Uluru is one of Australia’s most iconic natural wonders and brings hundreds of thousands of tourists each year. Located in the “red centre”, Uluru is 335km southwest of Alice Springs and sits at the heart of the Northern Territory. Uluru is more than just this impressive sandstone monolith. The Uluru - Kata Tjuta National Park is one of the very few locations that has been dually heritage listed by UNESCO World Heritage for both cultural significance and natural wonder. The Anangu peoples are the traditional owners of Uluru, which means ‘great pebble’. Believed to have been created at the beginning of time, Uluru and the Kata Tjuta surrounds are sacred and stand as a living landscape of local Indigenous culture. There’s so much to learn and see around Uluru, from cultural tours and guided activities to photography, nature walks, art galleries, rock art and more. Learn more about this amazing 550 million-year-old rock formation by taking a trip to the outback.
This epic adventure heads into the heart of the Red Centre starts with 1 night in Adelaide before travelling overnight in Gold Service onboard the mighty Ghan. Enjoy a night in Alice Springs visiting the West MacDonnell Ranges, then see the wonders of Uluru with 3 nights at Yulara including the stunning Sounds of Silence dinner.
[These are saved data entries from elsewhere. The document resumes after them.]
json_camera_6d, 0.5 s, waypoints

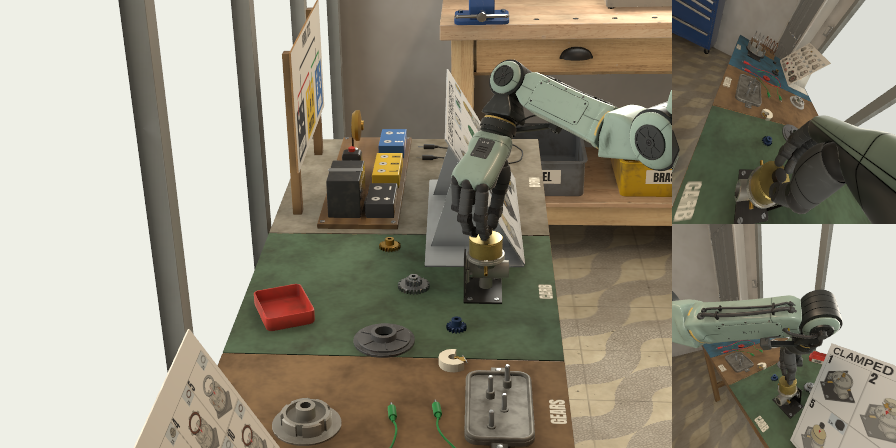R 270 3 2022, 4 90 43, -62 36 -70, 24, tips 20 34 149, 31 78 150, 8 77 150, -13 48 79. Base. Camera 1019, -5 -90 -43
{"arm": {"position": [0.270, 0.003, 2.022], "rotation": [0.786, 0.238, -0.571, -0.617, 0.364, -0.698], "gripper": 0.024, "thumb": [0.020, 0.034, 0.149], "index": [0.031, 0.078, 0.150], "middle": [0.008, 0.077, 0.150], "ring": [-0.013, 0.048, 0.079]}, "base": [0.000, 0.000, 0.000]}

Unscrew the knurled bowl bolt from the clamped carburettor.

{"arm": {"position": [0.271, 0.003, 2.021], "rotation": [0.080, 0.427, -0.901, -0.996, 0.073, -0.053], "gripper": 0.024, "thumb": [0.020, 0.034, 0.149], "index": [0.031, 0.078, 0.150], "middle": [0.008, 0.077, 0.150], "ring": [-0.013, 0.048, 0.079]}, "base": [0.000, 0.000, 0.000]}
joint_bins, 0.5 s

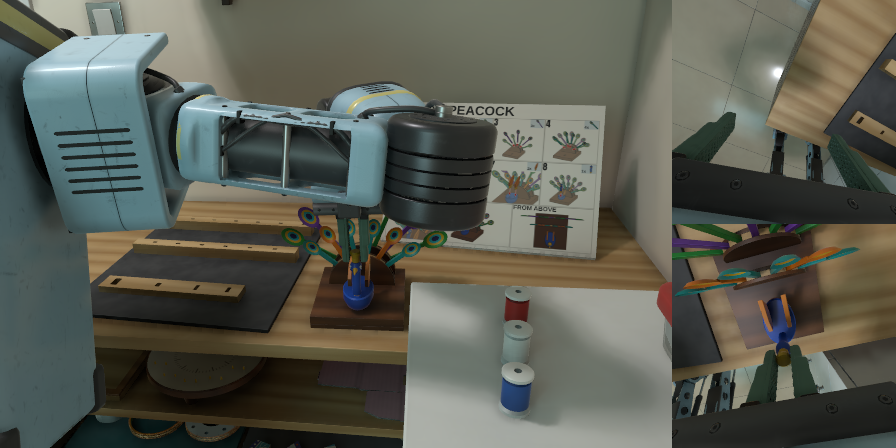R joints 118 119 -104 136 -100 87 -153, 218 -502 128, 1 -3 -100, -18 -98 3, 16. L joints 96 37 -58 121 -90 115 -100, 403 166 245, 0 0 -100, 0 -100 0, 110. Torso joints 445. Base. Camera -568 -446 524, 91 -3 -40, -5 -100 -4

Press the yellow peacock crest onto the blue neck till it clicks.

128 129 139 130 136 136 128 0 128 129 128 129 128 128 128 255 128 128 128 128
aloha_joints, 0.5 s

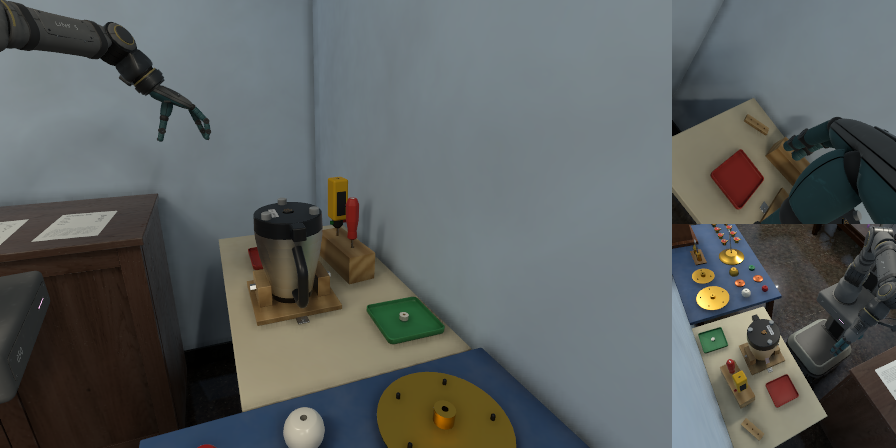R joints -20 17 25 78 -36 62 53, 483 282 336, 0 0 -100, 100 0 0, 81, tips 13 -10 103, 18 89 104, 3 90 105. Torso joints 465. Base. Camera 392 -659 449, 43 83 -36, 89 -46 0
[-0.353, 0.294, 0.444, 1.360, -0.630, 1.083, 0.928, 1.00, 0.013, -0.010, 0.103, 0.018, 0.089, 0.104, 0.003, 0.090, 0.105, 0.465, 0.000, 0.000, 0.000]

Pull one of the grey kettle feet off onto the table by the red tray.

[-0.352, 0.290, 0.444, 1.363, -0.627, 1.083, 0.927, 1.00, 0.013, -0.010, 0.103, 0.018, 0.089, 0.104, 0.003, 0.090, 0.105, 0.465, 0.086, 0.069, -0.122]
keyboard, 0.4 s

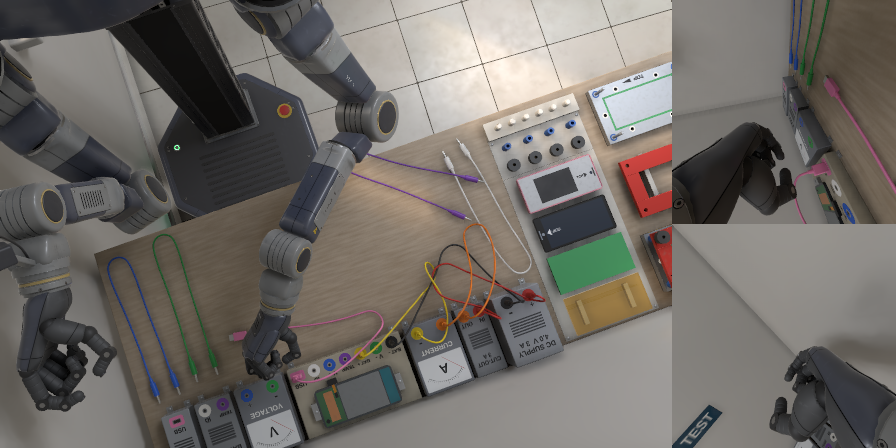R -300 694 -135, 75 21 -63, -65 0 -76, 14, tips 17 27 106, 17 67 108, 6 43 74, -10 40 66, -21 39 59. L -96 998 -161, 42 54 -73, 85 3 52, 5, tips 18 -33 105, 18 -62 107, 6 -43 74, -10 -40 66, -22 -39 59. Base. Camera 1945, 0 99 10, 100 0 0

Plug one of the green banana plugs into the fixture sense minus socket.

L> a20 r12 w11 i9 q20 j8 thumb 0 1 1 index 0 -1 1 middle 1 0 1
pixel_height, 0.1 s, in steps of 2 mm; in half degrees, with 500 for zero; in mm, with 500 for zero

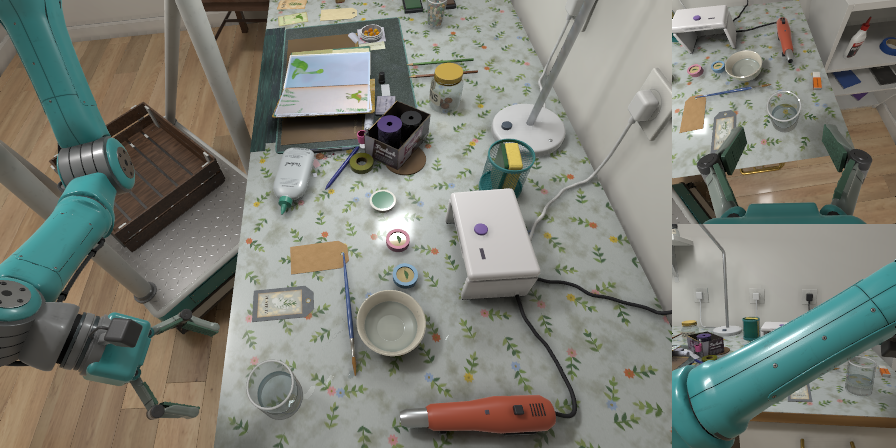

Re-board the Ghan for another night before finishing with 1 night in Darwin.
Fly into the heart of the nation for stays in Yulara (Uluru) and Alice Springs. Enjoy sunrise and sunset over the Kata Tjuta (The Olgas), trek with camels through Uluru, take a view from above with breathtaking views and enjoy a once in a lifetime dining experience at Sounds of Silence under the Southern night skies. We then make our way into Kings Canyon where we enjoy cultural experiences, stop at Kings Creek Station before heading into Alice Springs to visit the Royal Flying Doctors Service. Finish off the tour with a bush style true outback style BBQ with a visit to Standley Chasm, driving via West Macdonnell Ranges and heading into Ormiston Gorge before flying home.
If you’re starting to plan your Uluru trip, then we’ve got you covered.
There are endless activities to do in Uluru including, cycling around the rock, a camel tour, or even doing a segway tour. But if you’re keen to learn about the local culture, it’s best to start your Uluru culture tour off at the Culture Centre. Learn about the local Anangu people by visiting the centre’s two art galleries, Walkatjara Art and Maruku Arts. You can even participate in a dot-painting workshop and explore the Tjukurpa Tunnel.
Just 40km west of Uluru is the Kata Tjuta, also known as The Olgas. These giant rock domes are a must-see for nature lovers. Take a hike around the domes on the Walpa Gorge Walk or the Valley of the Winds Walk. Or visit the Kata Tjuta dune viewing area at sunset to watch The Olgas dance with colour as the sun goes down. To get a higher view of Uluru’s beautiful desert landscape, consider taking a scenic flight over Uluru and Kata Tjuta.
Get back to nature and make your next holiday an unforgettable experience on our over 50s Uluru eco tour. You can do a solo Uluru tour or visit destinations across Northern Territory like Kings Canyon, Alice Springs, Darwin and Katherine.
The best time of year to visit the sandstone monolith is between the months of May and September, when the weather is cooler. Even in the winter months, Uluru can still be pretty hot, so remember your hat, sunscreen and comfortable walking shoes.
To reach Uluru, you can fly into Ayers Rock Airport from major Australian cities or drive to the park from locations like Alice Springs, which takes between 4.5 and 5.5 hours. Guided tours, coaches, and rental cars are available for a variety of travel preferences.
The beauty of Uluru doesn’t end when the sun goes down. At night, you can take part in a 4-hour fine dining experience with the Sounds of Silence. Dine under the outback sky with a three-course bush tucker buffet, a guided tour of the night sky and a Didgeridoo performance.
For more night activities, consider seeing the Field of Lights exhibit, which illuminates Uluru’s desert. Internationally celebrated artist Bruce Munro created the Tili Wiru Tjuta Nyakutjaku exhibition that features 50,000 spindles of light steams covering more than seven football fields. The lights sway in the night breeze and transition through colours of violet, blue, white and red.